Consequently, the Court of Appeals certified the
case to this Court in view of the penalty imposed
on some of the appellants.
While awaiting resolution of the instant appeal,
appellant Samuel Dellona y Bebing filed on
February 2, 1999, an Urgent Motion to Withdraw
Appeal from the trial courts May 6, 1994
judgment. The Court, in a Resolution dated June
9, 1999,[15] dismissed the appeal insofar as
appellant Samuel B. Dellona was concerned. The
Resolution became final on July 21, 1999.
Hence, the present appeal involves only the
remaining three other appellants: Alfredo
Gallego, Leobert Gajeto and Erwin Villaros. The
May 6, 1994 Decision of Branch 48 of the
Regional Trial Court of Masbate, Masbate in
Criminal Case No. 6955 has now become final
and executory as to appellant Samuel Dellona.

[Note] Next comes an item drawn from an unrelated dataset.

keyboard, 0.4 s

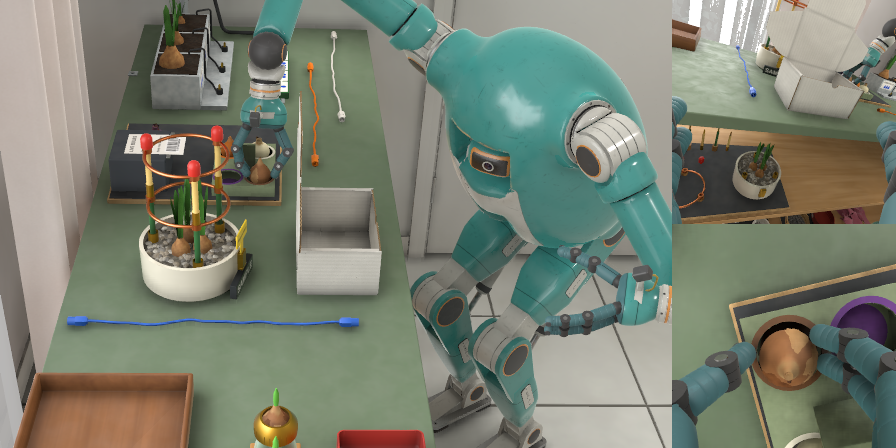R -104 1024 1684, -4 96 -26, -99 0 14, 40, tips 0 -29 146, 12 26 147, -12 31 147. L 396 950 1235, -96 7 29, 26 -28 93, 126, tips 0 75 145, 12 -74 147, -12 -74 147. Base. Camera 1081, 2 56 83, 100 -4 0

The appellants did not file an additional Brief with
this Court; hence, this case will be resolved by
the Court on the basis of the Briefs of the parties
in the Court of Appeals.
The issues posed in this case may be
synthesized, thus: (a) whether appellant Alfredo
acted in self-defense; and (b) whether the three
appellants are guilty of murder.
Appellant Alfredo Gallegos
plea of self-defense is barren
of merit.
Like alibi, self-defense in criminal prosecutions is
a weak defense because it is easy to fabricate
and difficult to disprove.[16] Whether or not an
accused acted in self-defense, complete or
incomplete, is a factual issue to be determined by
the trial court based on the evidence on record.